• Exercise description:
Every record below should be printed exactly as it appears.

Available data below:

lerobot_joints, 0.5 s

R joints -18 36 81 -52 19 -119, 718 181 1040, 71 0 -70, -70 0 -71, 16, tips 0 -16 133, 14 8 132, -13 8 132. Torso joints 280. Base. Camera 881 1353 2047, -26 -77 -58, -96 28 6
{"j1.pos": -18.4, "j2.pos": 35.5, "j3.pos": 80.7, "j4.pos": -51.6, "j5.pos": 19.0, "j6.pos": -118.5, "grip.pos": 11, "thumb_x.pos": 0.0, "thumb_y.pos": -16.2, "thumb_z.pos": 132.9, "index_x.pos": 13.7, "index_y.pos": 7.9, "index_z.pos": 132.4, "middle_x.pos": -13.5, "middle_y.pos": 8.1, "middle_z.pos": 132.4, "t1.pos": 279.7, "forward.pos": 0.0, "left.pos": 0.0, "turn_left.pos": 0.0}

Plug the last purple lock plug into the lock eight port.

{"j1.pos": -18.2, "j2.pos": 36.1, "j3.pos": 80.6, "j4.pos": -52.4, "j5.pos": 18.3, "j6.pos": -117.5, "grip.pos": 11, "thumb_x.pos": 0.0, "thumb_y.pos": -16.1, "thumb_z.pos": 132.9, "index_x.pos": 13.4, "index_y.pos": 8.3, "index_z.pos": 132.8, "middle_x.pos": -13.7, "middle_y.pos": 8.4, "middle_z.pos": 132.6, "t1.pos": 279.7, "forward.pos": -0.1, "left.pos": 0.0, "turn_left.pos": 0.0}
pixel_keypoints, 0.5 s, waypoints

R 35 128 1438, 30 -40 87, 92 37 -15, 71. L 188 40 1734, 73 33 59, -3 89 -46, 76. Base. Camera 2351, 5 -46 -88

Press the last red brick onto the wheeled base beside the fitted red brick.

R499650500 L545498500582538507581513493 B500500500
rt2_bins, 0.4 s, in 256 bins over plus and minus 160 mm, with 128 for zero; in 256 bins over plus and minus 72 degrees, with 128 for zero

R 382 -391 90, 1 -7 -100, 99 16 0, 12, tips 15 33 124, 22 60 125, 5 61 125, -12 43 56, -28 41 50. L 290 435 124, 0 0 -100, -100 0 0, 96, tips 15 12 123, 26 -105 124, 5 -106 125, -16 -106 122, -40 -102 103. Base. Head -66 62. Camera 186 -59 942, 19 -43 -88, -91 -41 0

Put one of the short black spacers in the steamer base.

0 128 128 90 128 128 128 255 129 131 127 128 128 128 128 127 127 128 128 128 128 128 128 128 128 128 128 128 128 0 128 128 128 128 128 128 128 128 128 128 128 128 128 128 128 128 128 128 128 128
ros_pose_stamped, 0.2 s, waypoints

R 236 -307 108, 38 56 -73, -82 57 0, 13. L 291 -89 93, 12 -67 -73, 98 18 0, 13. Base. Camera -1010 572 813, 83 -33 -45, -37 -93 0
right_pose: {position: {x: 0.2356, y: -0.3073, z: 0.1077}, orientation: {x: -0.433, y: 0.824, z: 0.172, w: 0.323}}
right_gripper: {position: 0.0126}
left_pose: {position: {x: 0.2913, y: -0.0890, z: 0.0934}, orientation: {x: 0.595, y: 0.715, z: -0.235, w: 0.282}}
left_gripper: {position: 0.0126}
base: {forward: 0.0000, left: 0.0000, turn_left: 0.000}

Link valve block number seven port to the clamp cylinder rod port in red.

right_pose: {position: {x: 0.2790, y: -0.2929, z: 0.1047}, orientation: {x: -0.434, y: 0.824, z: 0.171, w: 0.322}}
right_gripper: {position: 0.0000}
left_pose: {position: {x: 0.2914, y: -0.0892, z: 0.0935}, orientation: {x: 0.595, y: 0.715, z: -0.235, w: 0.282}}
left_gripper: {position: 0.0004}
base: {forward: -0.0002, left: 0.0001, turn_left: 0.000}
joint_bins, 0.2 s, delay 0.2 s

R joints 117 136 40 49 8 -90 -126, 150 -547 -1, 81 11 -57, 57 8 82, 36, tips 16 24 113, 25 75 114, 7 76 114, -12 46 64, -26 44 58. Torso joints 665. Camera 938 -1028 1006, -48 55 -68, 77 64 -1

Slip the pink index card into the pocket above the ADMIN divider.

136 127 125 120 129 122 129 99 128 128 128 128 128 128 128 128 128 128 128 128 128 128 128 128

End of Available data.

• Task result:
lerobot_joints, 0.5 s

R joints -18 36 81 -52 19 -119, 718 181 1040, 71 0 -70, -70 0 -71, 16, tips 0 -16 133, 14 8 132, -13 8 132. Torso joints 280. Base. Camera 881 1353 2047, -26 -77 -58, -96 28 6
{"j1.pos": -18.4, "j2.pos": 35.5, "j3.pos": 80.7, "j4.pos": -51.6, "j5.pos": 19.0, "j6.pos": -118.5, "grip.pos": 11, "thumb_x.pos": 0.0, "thumb_y.pos": -16.2, "thumb_z.pos": 132.9, "index_x.pos": 13.7, "index_y.pos": 7.9, "index_z.pos": 132.4, "middle_x.pos": -13.5, "middle_y.pos": 8.1, "middle_z.pos": 132.4, "t1.pos": 279.7, "forward.pos": 0.0, "left.pos": 0.0, "turn_left.pos": 0.0}

Plug the last purple lock plug into the lock eight port.

{"j1.pos": -18.2, "j2.pos": 36.1, "j3.pos": 80.6, "j4.pos": -52.4, "j5.pos": 18.3, "j6.pos": -117.5, "grip.pos": 11, "thumb_x.pos": 0.0, "thumb_y.pos": -16.1, "thumb_z.pos": 132.9, "index_x.pos": 13.4, "index_y.pos": 8.3, "index_z.pos": 132.8, "middle_x.pos": -13.7, "middle_y.pos": 8.4, "middle_z.pos": 132.6, "t1.pos": 279.7, "forward.pos": -0.1, "left.pos": 0.0, "turn_left.pos": 0.0}
pixel_keypoints, 0.5 s, waypoints

R 35 128 1438, 30 -40 87, 92 37 -15, 71. L 188 40 1734, 73 33 59, -3 89 -46, 76. Base. Camera 2351, 5 -46 -88

Press the last red brick onto the wheeled base beside the fitted red brick.

R499650500 L545498500582538507581513493 B500500500
rt2_bins, 0.4 s, in 256 bins over plus and minus 160 mm, with 128 for zero; in 256 bins over plus and minus 72 degrees, with 128 for zero

R 382 -391 90, 1 -7 -100, 99 16 0, 12, tips 15 33 124, 22 60 125, 5 61 125, -12 43 56, -28 41 50. L 290 435 124, 0 0 -100, -100 0 0, 96, tips 15 12 123, 26 -105 124, 5 -106 125, -16 -106 122, -40 -102 103. Base. Head -66 62. Camera 186 -59 942, 19 -43 -88, -91 -41 0

Put one of the short black spacers in the steamer base.

0 128 128 90 128 128 128 255 129 131 127 128 128 128 128 127 127 128 128 128 128 128 128 128 128 128 128 128 128 0 128 128 128 128 128 128 128 128 128 128 128 128 128 128 128 128 128 128 128 128
ros_pose_stamped, 0.2 s, waypoints

R 236 -307 108, 38 56 -73, -82 57 0, 13. L 291 -89 93, 12 -67 -73, 98 18 0, 13. Base. Camera -1010 572 813, 83 -33 -45, -37 -93 0
right_pose: {position: {x: 0.2356, y: -0.3073, z: 0.1077}, orientation: {x: -0.433, y: 0.824, z: 0.172, w: 0.323}}
right_gripper: {position: 0.0126}
left_pose: {position: {x: 0.2913, y: -0.0890, z: 0.0934}, orientation: {x: 0.595, y: 0.715, z: -0.235, w: 0.282}}
left_gripper: {position: 0.0126}
base: {forward: 0.0000, left: 0.0000, turn_left: 0.000}

Link valve block number seven port to the clamp cylinder rod port in red.

right_pose: {position: {x: 0.2790, y: -0.2929, z: 0.1047}, orientation: {x: -0.434, y: 0.824, z: 0.171, w: 0.322}}
right_gripper: {position: 0.0000}
left_pose: {position: {x: 0.2914, y: -0.0892, z: 0.0935}, orientation: {x: 0.595, y: 0.715, z: -0.235, w: 0.282}}
left_gripper: {position: 0.0004}
base: {forward: -0.0002, left: 0.0001, turn_left: 0.000}
joint_bins, 0.2 s, delay 0.2 s

R joints 117 136 40 49 8 -90 -126, 150 -547 -1, 81 11 -57, 57 8 82, 36, tips 16 24 113, 25 75 114, 7 76 114, -12 46 64, -26 44 58. Torso joints 665. Camera 938 -1028 1006, -48 55 -68, 77 64 -1

Slip the pink index card into the pocket above the ADMIN divider.

136 127 125 120 129 122 129 99 128 128 128 128 128 128 128 128 128 128 128 128 128 128 128 128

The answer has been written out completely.